Various components derived from Panax ginseng, such as ginsenosides, improve T2D and IR in diet-induced in vitro and in vivo obesity models. Nine ginsenosides derived from P. ginseng, Rg3, Rb2, Re, Rc, Rh2, Rb1, Rg1, compound K, and protopanaxadiol (PPD), have attracted special attention because of their anti-T2D activity in insulin-responsive tissues. Rg1 exerts anti-T2D effects; improves IR, hepatic function, and blood lipid levels in T2D rats [8,9]; and promotes glucose consumption (GC) by insulin-resistant hepatic [1012] and muscle cells [13]. Rb2 inhibits hepatic gluconeogenesis in T2D mice and rat hepatocytes [14,15]. Rg3 promotes GC in insulin-resistant muscle cells [16,17] and ameliorates hepatic injury in T2D mice [18]. Re, Rb1, and compound K promote GC in 3T3-L1 pre-adipocytes via insulin receptor substrate-1 (IRS-1) upregulation [1921]. Rc, Rh2, and Rg3 promote AMPK-mediated GC in C2C12 myotubes [2224]. However, the effects of ginsenosides on lipid accumulation and palmitic acid (PA)-induced IR in C2C12 myotubes, HepG2 hepatoma cells, and 3T3-L1 adipocytes are not fully understood. Therefore, this study evaluated the effects of nine ginsenosides on PA-induced IR in C2C12 myotubes, HepG2 hepatoma cells, and 3T3-L1 adipocytes.

Materials and methods

Materials

The ginsenosides used in this study were derived from the roots of Panax ginseng (C. A. Mey.). Ginsenosides Rg3 (Product No. CFN98170), Rb2 (CFN99965), Re (CFN99974), Rc (CFN99973), Rh2 (CFN90340), Rb1 (CFN99964), Rg1 (CFN99967), and compound K (CFN99756) were purchased from ChemFaces (Wuhan, Hubei, China).
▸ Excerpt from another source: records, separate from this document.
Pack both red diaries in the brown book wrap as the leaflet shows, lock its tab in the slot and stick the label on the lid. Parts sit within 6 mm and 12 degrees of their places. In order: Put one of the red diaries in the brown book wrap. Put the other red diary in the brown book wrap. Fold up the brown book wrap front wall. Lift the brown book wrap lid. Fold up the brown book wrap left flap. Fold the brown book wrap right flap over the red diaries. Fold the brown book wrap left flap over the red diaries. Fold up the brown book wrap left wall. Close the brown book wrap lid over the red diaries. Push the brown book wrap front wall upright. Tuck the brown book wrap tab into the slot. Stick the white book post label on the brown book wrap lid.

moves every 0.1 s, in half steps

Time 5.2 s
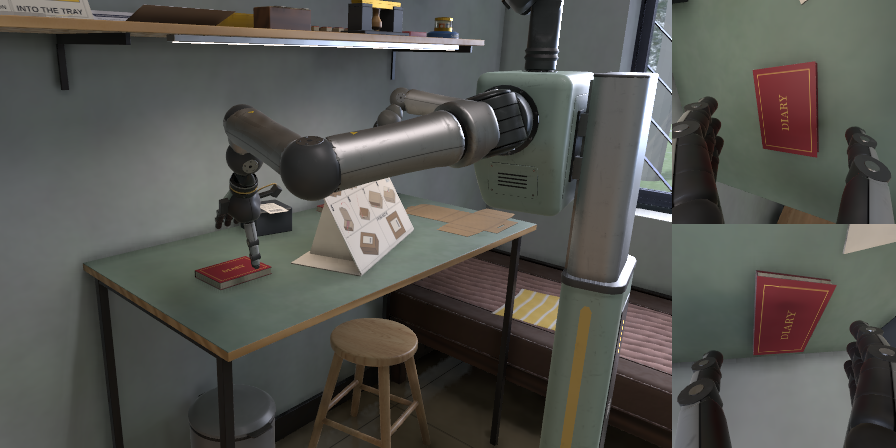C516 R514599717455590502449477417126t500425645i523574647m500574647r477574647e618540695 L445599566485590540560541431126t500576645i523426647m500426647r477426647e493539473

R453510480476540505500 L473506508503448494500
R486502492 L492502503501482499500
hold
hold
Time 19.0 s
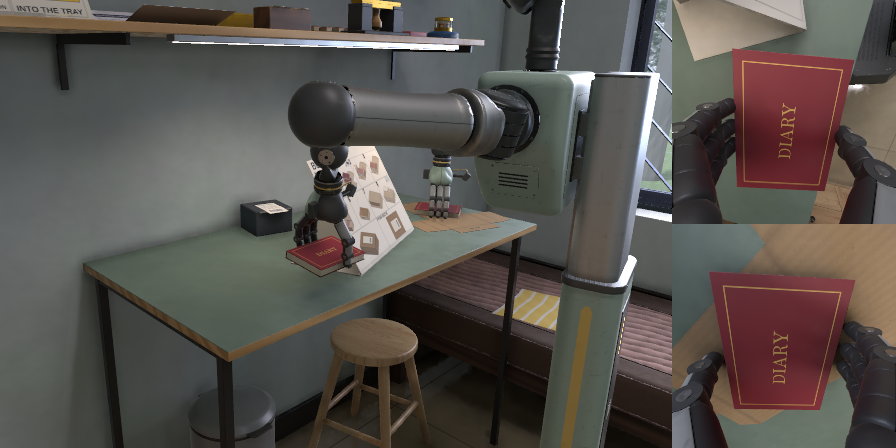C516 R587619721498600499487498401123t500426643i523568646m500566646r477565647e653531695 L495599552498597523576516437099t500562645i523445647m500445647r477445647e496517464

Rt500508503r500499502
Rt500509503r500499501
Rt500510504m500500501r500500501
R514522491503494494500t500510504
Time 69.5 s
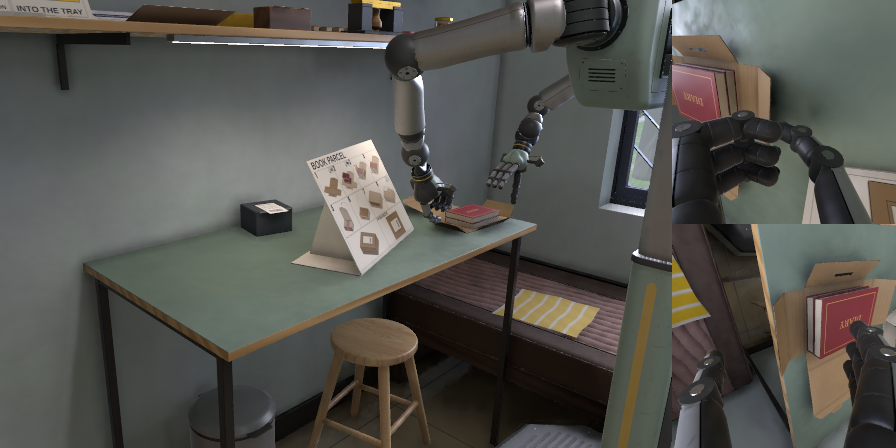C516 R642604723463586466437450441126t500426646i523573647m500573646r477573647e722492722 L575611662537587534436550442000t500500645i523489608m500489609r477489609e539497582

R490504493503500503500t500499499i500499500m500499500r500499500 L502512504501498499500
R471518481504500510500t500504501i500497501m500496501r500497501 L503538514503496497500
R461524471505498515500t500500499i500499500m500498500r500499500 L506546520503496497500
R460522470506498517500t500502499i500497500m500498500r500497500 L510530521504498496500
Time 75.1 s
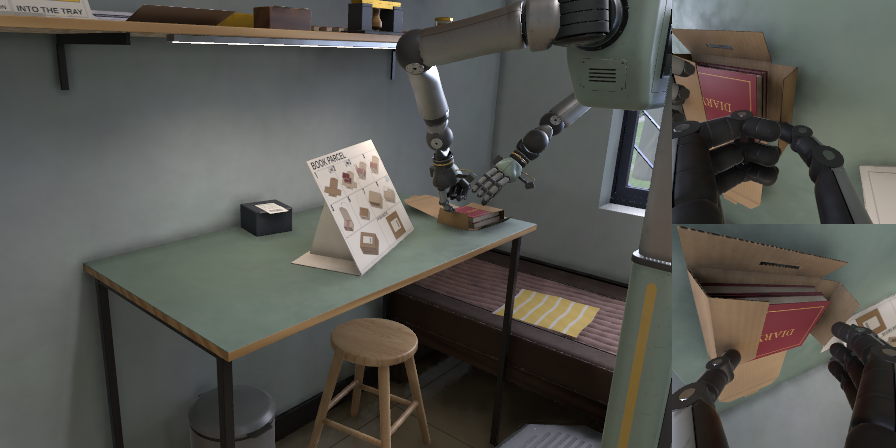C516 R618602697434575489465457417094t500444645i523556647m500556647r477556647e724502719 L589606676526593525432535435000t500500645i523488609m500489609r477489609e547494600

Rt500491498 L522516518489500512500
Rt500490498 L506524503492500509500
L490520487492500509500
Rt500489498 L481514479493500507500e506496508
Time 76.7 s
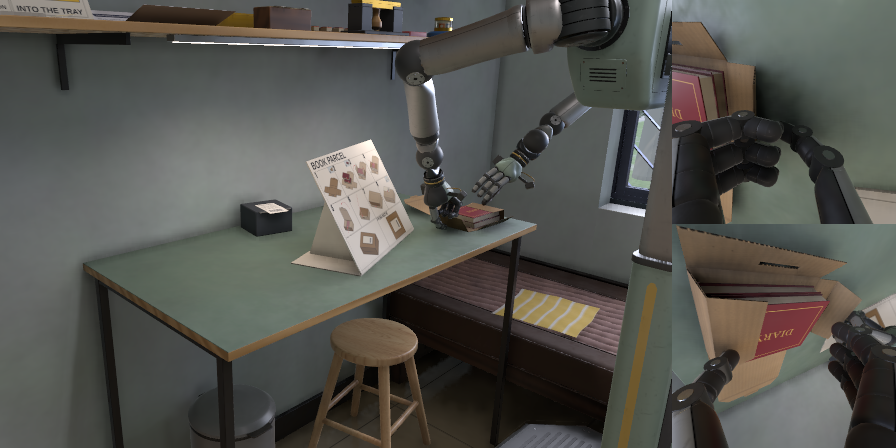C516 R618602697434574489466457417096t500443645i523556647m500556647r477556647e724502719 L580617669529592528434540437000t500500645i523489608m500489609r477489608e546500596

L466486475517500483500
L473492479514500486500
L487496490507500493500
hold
All eight compounds had ≥ 98% purity as confirmed by high performance liquid chromatography (HPLC) analysis provided by the manufacturer. PPD (PHL89767, purity ≥90%), rosiglitazone (R2408, purity ≥98%), and palmitic acid (P0500, purity ≥99%) were purchased from Sigma-Aldrich (St. Louis, MO, USA). Their purity were confirmed by HPLC analysis provided by the manufacturer. PA was dissolved in distilled water (DW) containing DMSO at 80 °C to prepare a 100 mM stock solution. Bovine serum albumin (Sigma-Aldrich) was dissolved in DW at 50 °C to prepare a 5% (w/v) solution. Both the solutions were mixed and used for assays.

Cell culture

All cell lines were obtained from the American Type Culture Collection (ATCC, Manassas, VA, USA). C2C12 myotubes (ATCC CRL-1772), HepG2 hepatoma cells (ATCC HB-8065), and 3T3-L1 adipocytes (ATCC CL-173) were maintained in Dulbecco’s modified Eagle’s medium (DMEM; Cellgro, Manassas, VA, USA) supplemented with 10% fetal bovine serum (FBS) and 1% penicillin/streptomycin (Invitrogen Co., Grand Island, NY, USA) in a humidified atmosphere (37 °C, 95% air, 5% CO2). The 3T3-L1 cell culture medium was supplemented with 10% fetal calf serum (FCS) instead of 10% FBS.

Cell viability assay

The cytotoxicity of the nine ginsenosides and rosiglitazone in the three cell lines was determined using an Ez-Cytox cell viability assay kit (Daeil Lab Service Co., Seoul, Korea). The three cell lines were plated in a 96-well plate with or without the nine ginsenosides and rosiglitazone and incubated. After 24 h, cell viability was evaluated by treating the cell lines with Ez-Cytox reagent for 1 h at 37 °C. The optical density of the medium at 450 nm was determined using a microplate reader.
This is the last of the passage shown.